I am taking a course on statistics and I see this:
I don't get why there need to be 10 successes and 10 failures in the sample. What's the intuition behind why this needs to be a condition for the sampling distribution of sample proportions to be normal. Is it because if the probability of success was say 95% and n was 100, it's likely that sometimes, samples will produce a number of failures == 0? If that's the case, the probability of that sample will be 100%? Why wouldn't the sampling distribution be normally distributed around 95%?
1 Answer
$\begingroup$I am not sure if the following explanation is the origin motivation for requiring that $np\geq 10$ and $n(1-p)\geq 10$.
For a normal distribution, 99.7% of data should be within 3 standard deviations away from the center.
The proportion of a random sample must be between 0 and 1. Suppose that the population proportion is neither $0$ or nor $1$.
A normal distribution with the mean $\mu=\hat{p}$ and the standard deviation $\sigma=\sqrt{\frac{\hat{p}(1-\hat{p})}{n}}$ is a good approximation to the distribution of sample proportions with the size $n$ if the interval (which consists of 99.7% of samples)$$
\left[\hat{p}-3\sqrt{\frac{\hat{p}(1-\hat{p})}{n}}, \hat{p}+3\sqrt{\frac{\hat{p}(1-\hat{p})}{n}}\right]
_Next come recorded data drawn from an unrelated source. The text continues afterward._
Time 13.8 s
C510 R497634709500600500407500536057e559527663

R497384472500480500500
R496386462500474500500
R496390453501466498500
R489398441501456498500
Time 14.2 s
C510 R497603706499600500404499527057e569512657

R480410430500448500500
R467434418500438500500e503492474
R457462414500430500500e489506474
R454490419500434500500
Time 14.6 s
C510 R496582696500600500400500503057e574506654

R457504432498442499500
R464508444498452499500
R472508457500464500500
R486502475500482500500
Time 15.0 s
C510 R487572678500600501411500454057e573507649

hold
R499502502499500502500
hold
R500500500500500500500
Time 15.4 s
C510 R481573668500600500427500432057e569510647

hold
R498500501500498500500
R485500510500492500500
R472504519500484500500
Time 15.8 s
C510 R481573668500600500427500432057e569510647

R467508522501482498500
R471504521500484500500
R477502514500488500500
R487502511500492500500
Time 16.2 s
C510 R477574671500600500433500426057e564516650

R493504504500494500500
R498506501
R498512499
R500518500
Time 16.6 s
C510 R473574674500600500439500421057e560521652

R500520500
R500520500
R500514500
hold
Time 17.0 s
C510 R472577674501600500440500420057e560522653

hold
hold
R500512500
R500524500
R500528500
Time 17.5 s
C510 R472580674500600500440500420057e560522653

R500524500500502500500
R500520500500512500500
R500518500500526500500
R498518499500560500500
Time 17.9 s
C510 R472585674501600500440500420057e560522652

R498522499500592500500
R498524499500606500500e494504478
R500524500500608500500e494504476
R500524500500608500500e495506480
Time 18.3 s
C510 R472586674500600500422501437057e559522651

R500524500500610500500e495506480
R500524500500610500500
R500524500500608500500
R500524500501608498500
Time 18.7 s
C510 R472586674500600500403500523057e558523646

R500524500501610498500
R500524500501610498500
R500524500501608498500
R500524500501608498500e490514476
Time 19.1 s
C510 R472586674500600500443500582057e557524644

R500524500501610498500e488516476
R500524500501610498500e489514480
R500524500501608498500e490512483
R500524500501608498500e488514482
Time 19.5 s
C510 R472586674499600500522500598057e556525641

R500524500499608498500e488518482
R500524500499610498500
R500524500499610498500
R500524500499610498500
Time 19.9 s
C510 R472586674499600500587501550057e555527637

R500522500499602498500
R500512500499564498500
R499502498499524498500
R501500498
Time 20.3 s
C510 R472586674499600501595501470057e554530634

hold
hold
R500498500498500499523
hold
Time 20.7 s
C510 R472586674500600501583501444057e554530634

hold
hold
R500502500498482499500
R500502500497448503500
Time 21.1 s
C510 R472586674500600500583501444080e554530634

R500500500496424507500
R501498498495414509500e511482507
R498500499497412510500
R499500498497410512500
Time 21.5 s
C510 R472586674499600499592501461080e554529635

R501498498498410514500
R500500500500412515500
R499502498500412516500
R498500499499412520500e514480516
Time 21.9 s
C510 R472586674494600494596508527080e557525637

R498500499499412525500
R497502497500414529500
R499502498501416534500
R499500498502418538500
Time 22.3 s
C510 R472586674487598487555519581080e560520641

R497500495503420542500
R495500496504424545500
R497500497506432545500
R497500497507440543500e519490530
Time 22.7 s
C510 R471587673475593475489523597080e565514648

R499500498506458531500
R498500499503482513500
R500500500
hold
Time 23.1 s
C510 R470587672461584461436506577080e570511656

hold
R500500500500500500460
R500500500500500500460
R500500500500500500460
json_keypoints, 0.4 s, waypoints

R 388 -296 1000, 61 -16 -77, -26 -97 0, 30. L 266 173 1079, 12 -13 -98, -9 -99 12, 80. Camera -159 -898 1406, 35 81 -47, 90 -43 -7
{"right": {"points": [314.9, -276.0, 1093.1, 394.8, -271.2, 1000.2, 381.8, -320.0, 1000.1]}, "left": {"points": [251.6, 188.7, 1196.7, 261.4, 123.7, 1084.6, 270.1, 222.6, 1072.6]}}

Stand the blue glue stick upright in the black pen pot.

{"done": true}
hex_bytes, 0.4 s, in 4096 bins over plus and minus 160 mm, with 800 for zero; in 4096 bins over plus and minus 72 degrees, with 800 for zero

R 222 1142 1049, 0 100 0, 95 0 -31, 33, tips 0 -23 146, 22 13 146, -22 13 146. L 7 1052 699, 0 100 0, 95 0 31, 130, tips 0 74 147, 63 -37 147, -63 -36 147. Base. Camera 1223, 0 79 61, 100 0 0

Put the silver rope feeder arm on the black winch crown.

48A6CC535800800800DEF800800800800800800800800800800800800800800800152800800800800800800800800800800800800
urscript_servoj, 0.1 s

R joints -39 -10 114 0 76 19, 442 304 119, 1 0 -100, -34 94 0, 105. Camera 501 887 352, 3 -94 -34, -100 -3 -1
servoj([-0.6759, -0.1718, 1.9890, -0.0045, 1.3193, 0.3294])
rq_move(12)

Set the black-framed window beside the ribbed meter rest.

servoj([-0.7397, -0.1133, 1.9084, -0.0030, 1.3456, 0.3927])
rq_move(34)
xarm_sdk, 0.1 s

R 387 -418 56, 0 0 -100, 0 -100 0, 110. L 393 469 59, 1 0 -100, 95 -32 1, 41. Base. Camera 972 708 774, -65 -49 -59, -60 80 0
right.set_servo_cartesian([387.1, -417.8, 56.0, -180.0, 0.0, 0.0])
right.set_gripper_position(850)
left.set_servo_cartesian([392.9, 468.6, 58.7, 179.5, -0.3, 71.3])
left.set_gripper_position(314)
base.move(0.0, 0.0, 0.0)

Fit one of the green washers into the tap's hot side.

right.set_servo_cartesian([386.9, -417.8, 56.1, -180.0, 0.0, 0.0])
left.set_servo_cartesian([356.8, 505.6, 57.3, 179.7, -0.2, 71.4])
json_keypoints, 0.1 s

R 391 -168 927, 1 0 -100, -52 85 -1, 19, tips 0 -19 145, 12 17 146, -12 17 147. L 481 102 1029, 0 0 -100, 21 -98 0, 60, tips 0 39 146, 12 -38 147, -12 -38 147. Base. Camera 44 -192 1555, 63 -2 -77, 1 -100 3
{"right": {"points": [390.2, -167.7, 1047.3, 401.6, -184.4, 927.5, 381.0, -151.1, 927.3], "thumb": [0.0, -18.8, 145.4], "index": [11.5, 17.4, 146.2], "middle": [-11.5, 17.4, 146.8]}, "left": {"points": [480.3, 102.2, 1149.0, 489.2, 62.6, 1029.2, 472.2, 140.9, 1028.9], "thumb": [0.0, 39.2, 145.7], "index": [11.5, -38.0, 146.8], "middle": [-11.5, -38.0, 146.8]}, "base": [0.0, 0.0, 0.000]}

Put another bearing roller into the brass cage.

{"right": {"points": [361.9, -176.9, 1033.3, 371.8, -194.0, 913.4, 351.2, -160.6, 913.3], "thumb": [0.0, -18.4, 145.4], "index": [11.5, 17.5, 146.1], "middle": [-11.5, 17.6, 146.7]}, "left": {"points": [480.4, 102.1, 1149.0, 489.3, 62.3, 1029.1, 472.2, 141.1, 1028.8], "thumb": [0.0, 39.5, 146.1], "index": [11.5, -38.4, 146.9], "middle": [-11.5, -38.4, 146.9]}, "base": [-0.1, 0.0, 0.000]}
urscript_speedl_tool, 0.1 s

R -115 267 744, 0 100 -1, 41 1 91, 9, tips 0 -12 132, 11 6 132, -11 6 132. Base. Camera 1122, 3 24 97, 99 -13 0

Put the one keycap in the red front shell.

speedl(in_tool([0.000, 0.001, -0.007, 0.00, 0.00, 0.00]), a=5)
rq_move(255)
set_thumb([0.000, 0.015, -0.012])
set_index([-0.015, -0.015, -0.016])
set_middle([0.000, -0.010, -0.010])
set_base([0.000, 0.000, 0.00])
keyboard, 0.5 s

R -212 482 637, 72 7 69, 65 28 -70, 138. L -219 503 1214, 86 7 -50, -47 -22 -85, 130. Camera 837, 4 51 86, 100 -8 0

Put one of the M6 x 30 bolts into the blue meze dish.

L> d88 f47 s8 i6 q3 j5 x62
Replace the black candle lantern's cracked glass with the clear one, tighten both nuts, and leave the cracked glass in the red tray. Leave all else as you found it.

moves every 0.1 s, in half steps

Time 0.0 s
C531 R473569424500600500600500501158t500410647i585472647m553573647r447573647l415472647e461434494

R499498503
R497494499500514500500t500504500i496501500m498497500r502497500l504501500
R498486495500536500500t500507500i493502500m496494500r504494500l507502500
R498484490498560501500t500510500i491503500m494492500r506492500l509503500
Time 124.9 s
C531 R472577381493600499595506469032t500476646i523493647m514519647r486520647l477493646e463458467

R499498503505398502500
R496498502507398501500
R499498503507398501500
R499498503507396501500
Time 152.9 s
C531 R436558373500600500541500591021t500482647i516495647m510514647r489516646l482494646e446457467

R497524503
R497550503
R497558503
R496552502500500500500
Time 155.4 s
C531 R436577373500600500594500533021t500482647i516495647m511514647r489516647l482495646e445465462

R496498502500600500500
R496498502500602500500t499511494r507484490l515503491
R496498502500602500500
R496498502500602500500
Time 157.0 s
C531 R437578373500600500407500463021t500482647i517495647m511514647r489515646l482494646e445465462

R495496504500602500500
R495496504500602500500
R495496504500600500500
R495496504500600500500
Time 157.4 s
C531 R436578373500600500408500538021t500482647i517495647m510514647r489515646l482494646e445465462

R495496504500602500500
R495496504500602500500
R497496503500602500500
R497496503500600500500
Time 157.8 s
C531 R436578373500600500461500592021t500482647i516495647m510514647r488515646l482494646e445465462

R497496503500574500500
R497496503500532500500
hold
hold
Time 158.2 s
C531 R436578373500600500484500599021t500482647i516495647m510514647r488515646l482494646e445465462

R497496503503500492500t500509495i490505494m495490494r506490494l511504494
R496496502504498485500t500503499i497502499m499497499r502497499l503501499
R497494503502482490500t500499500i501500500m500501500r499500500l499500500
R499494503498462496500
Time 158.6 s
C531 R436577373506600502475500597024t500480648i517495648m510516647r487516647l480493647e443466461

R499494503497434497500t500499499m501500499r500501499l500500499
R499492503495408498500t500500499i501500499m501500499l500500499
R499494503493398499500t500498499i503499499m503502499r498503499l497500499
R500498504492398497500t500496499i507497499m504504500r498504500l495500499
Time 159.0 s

$$is contained in $(0, 1)$.
Then the above requirement is equivalent to that
\begin{equation} n\hat{p}>9(1-\hat{p}),\tag{1} \end{equation}\begin{equation} n(1-\hat{p})>9\hat{p}. \tag{2}\end{equation}Given the fact that $\hat{p}$ can be close to 0 or 1. If we assume that $n\hat{p}\geq 10$ and $n(1-\hat{p})\geq 10$. Then both inequalities (1) and (2) are satisfied.